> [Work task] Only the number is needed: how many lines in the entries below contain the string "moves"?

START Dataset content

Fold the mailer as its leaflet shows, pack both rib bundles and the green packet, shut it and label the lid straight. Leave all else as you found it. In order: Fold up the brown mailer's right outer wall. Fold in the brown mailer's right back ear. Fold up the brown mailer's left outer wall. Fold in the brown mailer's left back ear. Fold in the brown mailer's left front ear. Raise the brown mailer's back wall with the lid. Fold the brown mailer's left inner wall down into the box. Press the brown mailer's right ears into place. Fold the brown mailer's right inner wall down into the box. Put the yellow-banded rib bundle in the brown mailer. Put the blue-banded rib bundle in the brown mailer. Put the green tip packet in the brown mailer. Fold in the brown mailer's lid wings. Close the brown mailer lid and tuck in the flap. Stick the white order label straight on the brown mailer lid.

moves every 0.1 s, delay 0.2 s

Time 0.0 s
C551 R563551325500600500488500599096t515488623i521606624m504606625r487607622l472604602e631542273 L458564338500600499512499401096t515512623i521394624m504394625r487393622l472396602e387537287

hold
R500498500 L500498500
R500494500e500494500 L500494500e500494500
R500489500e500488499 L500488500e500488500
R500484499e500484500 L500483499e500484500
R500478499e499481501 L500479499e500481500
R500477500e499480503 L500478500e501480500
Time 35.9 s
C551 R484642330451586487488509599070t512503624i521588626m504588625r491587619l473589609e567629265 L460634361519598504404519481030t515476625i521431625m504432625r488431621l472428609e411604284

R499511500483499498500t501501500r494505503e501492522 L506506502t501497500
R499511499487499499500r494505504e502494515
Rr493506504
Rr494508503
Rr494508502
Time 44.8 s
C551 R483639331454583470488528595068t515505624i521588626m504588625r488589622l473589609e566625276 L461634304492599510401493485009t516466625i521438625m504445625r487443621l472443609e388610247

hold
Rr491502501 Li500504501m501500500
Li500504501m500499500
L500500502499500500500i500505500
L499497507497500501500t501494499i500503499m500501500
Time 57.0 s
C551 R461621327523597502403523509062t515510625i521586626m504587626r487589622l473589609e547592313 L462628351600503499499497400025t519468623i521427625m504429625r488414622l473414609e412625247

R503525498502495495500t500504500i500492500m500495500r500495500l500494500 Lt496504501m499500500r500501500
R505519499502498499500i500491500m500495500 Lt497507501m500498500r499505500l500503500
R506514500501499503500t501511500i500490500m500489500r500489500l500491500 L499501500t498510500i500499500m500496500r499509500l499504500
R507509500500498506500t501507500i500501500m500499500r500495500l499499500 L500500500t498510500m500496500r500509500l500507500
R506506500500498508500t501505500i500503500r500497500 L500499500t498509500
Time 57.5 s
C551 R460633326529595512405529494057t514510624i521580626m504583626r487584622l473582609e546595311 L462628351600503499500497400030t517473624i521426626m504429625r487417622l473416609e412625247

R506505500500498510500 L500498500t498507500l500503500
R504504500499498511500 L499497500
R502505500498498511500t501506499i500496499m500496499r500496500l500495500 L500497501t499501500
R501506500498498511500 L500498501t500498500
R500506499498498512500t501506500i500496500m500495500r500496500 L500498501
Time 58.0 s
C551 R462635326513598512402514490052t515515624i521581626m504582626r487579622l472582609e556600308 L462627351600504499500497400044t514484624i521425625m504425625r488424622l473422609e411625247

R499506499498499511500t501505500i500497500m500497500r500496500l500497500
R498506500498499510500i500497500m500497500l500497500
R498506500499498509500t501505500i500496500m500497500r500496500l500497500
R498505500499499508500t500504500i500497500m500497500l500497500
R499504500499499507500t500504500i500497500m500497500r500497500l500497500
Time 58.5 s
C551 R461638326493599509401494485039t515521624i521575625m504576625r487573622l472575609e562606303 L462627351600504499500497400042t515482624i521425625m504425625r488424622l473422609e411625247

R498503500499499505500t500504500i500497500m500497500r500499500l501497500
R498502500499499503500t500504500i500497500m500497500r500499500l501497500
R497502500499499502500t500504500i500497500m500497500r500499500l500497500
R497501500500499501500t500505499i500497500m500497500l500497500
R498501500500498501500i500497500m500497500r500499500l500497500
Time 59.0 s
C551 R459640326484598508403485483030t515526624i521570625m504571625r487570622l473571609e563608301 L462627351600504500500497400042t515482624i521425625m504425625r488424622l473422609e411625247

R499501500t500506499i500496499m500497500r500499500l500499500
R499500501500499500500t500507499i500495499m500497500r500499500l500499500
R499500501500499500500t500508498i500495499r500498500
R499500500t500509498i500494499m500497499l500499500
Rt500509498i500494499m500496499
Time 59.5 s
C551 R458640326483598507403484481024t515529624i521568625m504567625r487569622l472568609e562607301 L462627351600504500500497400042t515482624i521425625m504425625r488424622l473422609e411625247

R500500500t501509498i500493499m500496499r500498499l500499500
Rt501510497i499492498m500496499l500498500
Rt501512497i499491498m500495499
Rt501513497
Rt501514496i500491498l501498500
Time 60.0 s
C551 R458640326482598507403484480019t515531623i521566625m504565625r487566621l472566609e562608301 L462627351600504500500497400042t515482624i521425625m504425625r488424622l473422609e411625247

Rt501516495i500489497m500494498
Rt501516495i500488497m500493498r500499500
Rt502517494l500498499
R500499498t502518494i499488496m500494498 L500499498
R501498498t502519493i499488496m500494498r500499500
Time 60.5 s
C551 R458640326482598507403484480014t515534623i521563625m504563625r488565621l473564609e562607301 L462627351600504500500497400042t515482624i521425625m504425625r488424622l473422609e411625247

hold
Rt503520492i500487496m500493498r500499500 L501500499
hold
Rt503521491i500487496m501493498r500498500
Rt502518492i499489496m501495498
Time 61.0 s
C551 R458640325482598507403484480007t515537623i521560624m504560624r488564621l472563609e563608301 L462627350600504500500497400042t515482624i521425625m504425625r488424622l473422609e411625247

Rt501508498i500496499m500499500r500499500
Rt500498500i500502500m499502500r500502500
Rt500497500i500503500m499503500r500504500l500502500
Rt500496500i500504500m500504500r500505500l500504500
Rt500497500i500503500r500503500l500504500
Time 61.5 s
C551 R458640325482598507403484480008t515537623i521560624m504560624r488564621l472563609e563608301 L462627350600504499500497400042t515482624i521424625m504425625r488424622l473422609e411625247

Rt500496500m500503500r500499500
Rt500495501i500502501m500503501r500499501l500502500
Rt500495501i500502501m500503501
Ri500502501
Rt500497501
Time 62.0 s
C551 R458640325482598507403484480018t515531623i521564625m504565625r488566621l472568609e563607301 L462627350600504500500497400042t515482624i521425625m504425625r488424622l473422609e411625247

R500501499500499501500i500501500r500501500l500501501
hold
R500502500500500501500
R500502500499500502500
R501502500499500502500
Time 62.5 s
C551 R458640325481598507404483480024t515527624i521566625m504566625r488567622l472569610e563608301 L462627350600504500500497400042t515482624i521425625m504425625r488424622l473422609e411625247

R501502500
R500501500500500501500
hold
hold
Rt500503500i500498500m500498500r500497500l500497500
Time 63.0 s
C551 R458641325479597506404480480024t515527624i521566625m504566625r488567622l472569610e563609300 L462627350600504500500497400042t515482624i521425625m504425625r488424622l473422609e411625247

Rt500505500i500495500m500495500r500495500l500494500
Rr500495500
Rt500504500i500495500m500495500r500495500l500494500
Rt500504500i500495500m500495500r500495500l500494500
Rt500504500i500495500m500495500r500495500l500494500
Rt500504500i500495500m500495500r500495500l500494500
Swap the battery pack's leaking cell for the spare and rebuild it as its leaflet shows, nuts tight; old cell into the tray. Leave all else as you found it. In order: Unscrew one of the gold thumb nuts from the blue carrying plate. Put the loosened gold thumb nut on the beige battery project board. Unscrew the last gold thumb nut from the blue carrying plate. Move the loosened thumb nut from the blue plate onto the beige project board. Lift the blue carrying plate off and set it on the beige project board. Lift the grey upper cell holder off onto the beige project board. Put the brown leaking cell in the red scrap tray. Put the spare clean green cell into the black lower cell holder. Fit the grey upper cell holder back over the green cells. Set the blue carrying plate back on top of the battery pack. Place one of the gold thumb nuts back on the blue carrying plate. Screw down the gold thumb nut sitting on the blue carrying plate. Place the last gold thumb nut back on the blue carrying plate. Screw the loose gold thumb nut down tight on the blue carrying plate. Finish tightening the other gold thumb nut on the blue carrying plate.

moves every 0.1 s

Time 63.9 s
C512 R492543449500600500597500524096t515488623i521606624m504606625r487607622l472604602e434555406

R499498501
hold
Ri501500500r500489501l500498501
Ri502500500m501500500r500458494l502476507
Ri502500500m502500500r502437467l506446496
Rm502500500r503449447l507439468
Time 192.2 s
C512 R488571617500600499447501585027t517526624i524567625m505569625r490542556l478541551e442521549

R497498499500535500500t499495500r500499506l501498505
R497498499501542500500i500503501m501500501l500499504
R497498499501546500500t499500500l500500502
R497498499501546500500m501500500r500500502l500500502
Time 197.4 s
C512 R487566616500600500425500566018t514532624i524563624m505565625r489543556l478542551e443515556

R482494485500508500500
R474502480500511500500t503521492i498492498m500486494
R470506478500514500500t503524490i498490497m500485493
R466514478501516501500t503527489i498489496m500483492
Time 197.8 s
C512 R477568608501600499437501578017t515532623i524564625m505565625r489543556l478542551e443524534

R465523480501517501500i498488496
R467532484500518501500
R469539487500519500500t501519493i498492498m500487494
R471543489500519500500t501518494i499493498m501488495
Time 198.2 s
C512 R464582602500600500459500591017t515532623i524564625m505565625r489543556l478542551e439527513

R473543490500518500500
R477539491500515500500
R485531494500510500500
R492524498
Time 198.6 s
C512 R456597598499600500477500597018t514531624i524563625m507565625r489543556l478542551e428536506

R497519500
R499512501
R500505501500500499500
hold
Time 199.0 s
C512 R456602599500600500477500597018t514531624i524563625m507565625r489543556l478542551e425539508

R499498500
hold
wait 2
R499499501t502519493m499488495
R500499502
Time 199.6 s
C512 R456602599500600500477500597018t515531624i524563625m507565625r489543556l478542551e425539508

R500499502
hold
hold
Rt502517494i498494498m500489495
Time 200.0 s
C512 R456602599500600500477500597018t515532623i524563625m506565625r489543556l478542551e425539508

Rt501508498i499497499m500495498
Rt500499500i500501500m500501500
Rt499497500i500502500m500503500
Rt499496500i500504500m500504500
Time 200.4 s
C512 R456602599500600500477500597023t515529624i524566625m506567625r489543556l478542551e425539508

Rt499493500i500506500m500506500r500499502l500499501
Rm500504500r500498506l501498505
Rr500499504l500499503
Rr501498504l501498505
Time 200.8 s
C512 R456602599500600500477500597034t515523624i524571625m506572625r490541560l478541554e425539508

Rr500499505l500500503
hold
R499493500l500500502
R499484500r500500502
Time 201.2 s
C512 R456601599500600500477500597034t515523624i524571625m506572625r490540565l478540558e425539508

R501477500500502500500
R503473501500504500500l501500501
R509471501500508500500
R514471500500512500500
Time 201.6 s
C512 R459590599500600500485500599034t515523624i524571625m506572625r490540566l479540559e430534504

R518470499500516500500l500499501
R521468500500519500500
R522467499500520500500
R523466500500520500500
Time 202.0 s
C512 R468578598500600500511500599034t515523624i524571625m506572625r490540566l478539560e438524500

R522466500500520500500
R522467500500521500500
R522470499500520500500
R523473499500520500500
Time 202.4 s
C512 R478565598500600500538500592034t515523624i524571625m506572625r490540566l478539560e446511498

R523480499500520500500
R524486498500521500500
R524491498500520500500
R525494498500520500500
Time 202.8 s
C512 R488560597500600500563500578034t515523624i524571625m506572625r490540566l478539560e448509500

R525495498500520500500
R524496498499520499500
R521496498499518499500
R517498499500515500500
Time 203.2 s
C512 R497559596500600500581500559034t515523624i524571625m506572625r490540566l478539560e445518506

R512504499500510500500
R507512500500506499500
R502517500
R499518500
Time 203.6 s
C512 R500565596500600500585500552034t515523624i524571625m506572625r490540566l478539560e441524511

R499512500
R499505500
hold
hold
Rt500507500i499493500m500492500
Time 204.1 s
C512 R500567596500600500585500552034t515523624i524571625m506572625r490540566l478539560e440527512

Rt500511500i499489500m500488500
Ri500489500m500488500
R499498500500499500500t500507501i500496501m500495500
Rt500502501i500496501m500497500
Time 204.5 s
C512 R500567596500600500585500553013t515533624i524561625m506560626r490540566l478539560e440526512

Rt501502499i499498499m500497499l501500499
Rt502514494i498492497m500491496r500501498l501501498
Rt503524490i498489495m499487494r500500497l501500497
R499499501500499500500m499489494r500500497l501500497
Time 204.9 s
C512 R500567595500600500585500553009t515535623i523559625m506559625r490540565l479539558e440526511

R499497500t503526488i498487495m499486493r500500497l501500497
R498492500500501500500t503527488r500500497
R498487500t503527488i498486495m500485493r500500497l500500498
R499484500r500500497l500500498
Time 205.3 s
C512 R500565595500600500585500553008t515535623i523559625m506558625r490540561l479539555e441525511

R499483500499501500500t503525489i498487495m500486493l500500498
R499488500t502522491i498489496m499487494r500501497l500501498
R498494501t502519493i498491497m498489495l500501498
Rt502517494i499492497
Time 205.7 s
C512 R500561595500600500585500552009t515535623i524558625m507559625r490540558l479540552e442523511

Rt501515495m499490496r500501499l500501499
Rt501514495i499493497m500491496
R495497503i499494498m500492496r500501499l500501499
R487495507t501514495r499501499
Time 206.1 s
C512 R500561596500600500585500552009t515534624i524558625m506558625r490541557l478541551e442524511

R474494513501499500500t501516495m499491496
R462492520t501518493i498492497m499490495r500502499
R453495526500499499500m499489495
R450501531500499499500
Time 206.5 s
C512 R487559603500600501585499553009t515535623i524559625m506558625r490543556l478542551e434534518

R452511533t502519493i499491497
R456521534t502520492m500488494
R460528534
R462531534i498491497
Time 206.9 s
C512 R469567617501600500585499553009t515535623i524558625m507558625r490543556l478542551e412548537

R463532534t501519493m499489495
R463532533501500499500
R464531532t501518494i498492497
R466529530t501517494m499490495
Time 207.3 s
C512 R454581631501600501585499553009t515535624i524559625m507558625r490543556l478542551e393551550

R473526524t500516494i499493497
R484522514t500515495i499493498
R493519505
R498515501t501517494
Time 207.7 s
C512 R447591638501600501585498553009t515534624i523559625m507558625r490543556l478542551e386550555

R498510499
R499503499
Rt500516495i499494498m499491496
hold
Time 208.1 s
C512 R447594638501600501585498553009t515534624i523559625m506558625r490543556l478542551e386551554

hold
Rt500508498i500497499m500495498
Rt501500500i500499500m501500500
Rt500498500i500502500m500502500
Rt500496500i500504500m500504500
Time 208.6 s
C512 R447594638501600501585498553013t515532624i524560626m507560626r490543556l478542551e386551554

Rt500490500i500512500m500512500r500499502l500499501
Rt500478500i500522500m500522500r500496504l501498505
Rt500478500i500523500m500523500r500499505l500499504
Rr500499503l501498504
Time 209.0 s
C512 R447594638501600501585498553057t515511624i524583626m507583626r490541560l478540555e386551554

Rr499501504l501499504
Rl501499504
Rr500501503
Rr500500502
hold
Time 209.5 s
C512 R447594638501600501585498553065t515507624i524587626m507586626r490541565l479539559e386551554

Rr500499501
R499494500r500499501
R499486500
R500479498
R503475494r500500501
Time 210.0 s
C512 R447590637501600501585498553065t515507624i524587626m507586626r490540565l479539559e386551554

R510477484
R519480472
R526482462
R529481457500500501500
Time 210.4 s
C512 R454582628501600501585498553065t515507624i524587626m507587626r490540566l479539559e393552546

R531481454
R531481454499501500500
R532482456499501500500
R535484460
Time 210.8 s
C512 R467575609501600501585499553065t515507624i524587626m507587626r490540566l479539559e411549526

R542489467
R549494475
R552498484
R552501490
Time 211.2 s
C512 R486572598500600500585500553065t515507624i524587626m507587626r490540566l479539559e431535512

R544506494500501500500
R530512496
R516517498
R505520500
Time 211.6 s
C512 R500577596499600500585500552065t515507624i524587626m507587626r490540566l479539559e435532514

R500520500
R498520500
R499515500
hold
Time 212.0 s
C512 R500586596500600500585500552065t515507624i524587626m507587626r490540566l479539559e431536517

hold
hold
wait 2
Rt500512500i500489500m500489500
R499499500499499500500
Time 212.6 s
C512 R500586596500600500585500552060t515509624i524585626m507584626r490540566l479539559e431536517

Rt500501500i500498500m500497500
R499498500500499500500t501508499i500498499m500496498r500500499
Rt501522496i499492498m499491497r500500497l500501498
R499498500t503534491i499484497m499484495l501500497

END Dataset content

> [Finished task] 2